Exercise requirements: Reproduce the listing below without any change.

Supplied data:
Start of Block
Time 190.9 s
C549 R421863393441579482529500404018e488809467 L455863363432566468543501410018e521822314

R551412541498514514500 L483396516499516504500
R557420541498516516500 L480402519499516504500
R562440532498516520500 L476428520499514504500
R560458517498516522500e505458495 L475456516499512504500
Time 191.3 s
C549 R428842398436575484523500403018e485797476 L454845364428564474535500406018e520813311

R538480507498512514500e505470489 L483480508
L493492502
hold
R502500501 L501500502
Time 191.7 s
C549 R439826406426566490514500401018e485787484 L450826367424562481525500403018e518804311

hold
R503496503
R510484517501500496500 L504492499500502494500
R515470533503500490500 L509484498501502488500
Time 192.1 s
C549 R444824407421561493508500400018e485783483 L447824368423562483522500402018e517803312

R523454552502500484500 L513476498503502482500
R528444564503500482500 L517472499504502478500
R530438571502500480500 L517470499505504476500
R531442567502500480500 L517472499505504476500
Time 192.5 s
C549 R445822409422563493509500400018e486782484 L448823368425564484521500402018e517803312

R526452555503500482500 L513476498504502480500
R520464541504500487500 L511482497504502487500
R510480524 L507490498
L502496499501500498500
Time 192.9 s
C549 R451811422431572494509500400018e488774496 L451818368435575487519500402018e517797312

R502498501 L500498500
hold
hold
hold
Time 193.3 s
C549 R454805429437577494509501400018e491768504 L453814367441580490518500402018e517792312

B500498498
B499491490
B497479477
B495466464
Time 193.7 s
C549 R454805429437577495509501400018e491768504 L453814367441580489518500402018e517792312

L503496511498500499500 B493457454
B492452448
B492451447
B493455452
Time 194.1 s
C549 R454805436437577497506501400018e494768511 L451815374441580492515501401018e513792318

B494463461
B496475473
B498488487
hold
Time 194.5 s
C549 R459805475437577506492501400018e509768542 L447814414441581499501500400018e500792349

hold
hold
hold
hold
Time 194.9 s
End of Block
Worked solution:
Time 190.9 s
C549 R421863393441579482529500404018e488809467 L455863363432566468543501410018e521822314

R551412541498514514500 L483396516499516504500
R557420541498516516500 L480402519499516504500
R562440532498516520500 L476428520499514504500
R560458517498516522500e505458495 L475456516499512504500
Time 191.3 s
C549 R428842398436575484523500403018e485797476 L454845364428564474535500406018e520813311

R538480507498512514500e505470489 L483480508
L493492502
hold
R502500501 L501500502
Time 191.7 s
C549 R439826406426566490514500401018e485787484 L450826367424562481525500403018e518804311

hold
R503496503
R510484517501500496500 L504492499500502494500
R515470533503500490500 L509484498501502488500
Time 192.1 s
C549 R444824407421561493508500400018e485783483 L447824368423562483522500402018e517803312

R523454552502500484500 L513476498503502482500
R528444564503500482500 L517472499504502478500
R530438571502500480500 L517470499505504476500
R531442567502500480500 L517472499505504476500
Time 192.5 s
C549 R445822409422563493509500400018e486782484 L448823368425564484521500402018e517803312

R526452555503500482500 L513476498504502480500
R520464541504500487500 L511482497504502487500
R510480524 L507490498
L502496499501500498500
Time 192.9 s
C549 R451811422431572494509500400018e488774496 L451818368435575487519500402018e517797312

R502498501 L500498500
hold
hold
hold
Time 193.3 s
C549 R454805429437577494509501400018e491768504 L453814367441580490518500402018e517792312

B500498498
B499491490
B497479477
B495466464
Time 193.7 s
C549 R454805429437577495509501400018e491768504 L453814367441580489518500402018e517792312

L503496511498500499500 B493457454
B492452448
B492451447
B493455452
Time 194.1 s
C549 R454805436437577497506501400018e494768511 L451815374441580492515501401018e513792318

B494463461
B496475473
B498488487
hold
Time 194.5 s
C549 R459805475437577506492501400018e509768542 L447814414441581499501500400018e500792349

hold
hold
hold
hold
Time 194.9 s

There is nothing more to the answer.